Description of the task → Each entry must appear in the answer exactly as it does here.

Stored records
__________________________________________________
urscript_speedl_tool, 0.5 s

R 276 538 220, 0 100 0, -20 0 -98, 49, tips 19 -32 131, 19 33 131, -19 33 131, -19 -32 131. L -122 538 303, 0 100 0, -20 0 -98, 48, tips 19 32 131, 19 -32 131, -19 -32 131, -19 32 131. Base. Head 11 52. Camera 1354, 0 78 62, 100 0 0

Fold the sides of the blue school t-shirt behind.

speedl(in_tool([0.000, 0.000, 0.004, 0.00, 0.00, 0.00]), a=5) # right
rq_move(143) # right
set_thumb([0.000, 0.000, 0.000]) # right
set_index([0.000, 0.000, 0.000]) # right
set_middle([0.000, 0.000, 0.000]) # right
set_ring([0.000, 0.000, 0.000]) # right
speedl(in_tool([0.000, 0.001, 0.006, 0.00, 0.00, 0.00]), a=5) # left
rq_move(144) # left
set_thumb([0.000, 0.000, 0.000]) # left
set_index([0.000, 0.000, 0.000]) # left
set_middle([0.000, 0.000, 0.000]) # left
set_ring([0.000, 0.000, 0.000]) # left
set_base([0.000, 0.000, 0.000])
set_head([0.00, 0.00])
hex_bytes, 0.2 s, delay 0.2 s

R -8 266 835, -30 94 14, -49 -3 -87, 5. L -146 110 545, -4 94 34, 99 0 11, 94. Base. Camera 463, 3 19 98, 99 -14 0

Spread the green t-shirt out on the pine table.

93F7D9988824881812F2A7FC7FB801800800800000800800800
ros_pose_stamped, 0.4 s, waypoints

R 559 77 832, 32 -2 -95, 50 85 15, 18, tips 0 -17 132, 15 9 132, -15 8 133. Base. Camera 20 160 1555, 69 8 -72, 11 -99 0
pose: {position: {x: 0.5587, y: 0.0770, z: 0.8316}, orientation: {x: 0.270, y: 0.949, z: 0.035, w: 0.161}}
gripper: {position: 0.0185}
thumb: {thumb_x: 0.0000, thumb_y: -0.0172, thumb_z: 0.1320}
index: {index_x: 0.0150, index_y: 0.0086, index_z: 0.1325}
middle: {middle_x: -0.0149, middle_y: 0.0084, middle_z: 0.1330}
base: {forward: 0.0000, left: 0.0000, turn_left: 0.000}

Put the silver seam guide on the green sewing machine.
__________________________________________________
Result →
urscript_speedl_tool, 0.5 s

R 276 538 220, 0 100 0, -20 0 -98, 49, tips 19 -32 131, 19 33 131, -19 33 131, -19 -32 131. L -122 538 303, 0 100 0, -20 0 -98, 48, tips 19 32 131, 19 -32 131, -19 -32 131, -19 32 131. Base. Head 11 52. Camera 1354, 0 78 62, 100 0 0

Fold the sides of the blue school t-shirt behind.

speedl(in_tool([0.000, 0.000, 0.004, 0.00, 0.00, 0.00]), a=5) # right
rq_move(143) # right
set_thumb([0.000, 0.000, 0.000]) # right
set_index([0.000, 0.000, 0.000]) # right
set_middle([0.000, 0.000, 0.000]) # right
set_ring([0.000, 0.000, 0.000]) # right
speedl(in_tool([0.000, 0.001, 0.006, 0.00, 0.00, 0.00]), a=5) # left
rq_move(144) # left
set_thumb([0.000, 0.000, 0.000]) # left
set_index([0.000, 0.000, 0.000]) # left
set_middle([0.000, 0.000, 0.000]) # left
set_ring([0.000, 0.000, 0.000]) # left
set_base([0.000, 0.000, 0.000])
set_head([0.00, 0.00])
hex_bytes, 0.2 s, delay 0.2 s

R -8 266 835, -30 94 14, -49 -3 -87, 5. L -146 110 545, -4 94 34, 99 0 11, 94. Base. Camera 463, 3 19 98, 99 -14 0

Spread the green t-shirt out on the pine table.

93F7D9988824881812F2A7FC7FB801800800800000800800800
ros_pose_stamped, 0.4 s, waypoints

R 559 77 832, 32 -2 -95, 50 85 15, 18, tips 0 -17 132, 15 9 132, -15 8 133. Base. Camera 20 160 1555, 69 8 -72, 11 -99 0
pose: {position: {x: 0.5587, y: 0.0770, z: 0.8316}, orientation: {x: 0.270, y: 0.949, z: 0.035, w: 0.161}}
gripper: {position: 0.0185}
thumb: {thumb_x: 0.0000, thumb_y: -0.0172, thumb_z: 0.1320}
index: {index_x: 0.0150, index_y: 0.0086, index_z: 0.1325}
middle: {middle_x: -0.0149, middle_y: 0.0084, middle_z: 0.1330}
base: {forward: 0.0000, left: 0.0000, turn_left: 0.000}

Put the silver seam guide on the green sewing machine.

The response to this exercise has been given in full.